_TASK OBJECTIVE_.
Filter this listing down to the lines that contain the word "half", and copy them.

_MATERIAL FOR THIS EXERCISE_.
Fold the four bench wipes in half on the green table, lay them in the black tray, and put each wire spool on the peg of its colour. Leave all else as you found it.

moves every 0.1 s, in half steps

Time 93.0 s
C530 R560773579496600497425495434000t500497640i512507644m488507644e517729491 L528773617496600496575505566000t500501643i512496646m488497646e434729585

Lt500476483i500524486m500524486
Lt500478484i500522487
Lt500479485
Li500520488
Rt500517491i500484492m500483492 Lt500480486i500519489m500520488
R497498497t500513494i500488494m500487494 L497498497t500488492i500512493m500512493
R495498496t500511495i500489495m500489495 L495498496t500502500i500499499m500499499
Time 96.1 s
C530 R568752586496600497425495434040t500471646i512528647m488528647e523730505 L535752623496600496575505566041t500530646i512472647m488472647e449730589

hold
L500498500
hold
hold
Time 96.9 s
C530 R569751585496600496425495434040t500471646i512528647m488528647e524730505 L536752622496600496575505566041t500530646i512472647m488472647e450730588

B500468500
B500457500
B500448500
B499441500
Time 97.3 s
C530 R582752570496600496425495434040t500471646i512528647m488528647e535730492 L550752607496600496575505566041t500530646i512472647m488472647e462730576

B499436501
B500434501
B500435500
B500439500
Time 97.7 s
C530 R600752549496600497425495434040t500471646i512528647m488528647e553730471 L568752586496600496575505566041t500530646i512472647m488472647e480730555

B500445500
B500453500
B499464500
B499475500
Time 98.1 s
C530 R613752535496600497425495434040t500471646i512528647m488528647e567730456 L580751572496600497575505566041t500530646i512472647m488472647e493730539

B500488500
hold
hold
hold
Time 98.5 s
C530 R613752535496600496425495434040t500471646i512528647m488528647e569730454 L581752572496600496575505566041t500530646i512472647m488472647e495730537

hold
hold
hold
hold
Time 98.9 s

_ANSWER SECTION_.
Fold the four bench wipes in half on the green table, lay them in the black tray, and put each wire spool on the peg of its colour. Leave all else as you found it.
moves every 0.1 s, in half steps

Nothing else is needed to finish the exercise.